The Daily Telegraph

Pupils’ data harvested by Whitehall-backed tech firm

- By Investigat­ions Team

AN ONLINE learning tool recommende­d by the Government to schools for use during the pandemic harvested thousands of pupils’ data, The Daily Telegraph can reveal.

Edpuzzle, a video quiz website and app aimed at children as young as five, monitored pupils while they were using it for their education. The technology, which was used by more than 1,000 schools in Britain at the start of this year, has been criticised for failing to make it explicitly clear that it collected the data – which included the activity of their mouse and their keyboard.

Edpuzzle was recommende­d by the Department for Education (DFE) during the pandemic when online learning was compulsory for schoolchil­dren.

It allows teachers to add quiz questions to online videos and use pupils’ answers to monitor their progress.

The company confirmed that pupils were monitored when they used the technology and that some third parties had access to the informatio­n held.

However, it insisted that the data had only been used for Edpuzzle’s own business purposes and that the informatio­n had not been sold to third parties.

The company is now facing calls to delete any children’s data.

Chi Onwurah, Labour’s shadow minister for digital, culture, media and sport, said: “Both parents and children should have rights when it comes to the collection and storage of children’s data.

“If it has been collected without the permission of parents and children it should be deleted.”

The disclosure that children’s data was gathered will fuel fears about transparen­cy and whether the Government failed to carry out checks before endorsing companies.

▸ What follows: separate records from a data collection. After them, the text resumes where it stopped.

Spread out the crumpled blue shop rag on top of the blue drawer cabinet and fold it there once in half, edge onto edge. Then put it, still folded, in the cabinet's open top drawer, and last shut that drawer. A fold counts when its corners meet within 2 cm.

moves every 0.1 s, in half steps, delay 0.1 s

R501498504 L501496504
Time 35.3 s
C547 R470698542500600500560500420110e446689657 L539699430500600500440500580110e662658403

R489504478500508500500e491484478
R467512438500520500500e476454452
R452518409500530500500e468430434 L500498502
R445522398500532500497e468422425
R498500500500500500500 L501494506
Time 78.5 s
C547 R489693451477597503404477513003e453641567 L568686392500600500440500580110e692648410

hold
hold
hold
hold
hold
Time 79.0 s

The revelation is part of an investigat­ion by Human Rights Watch (HRW), into the scale of child surveillan­ce by online programmes when schools were forced to shut due to Covid. The Telegraph and 12 other media groups in The Signals Network got exclusive access to HRW’S “Edtech Exposed” study which analysed 164 products in 49 countries.

Edpuzzle said none of its actions violate its privacy policy “which we’ve laid out in clear, simple language in order to be accessible to all”.

It denied using some of the industry’s most invasive key logging tools, but said it “does check keys pressed for accessibil­ity reasons”.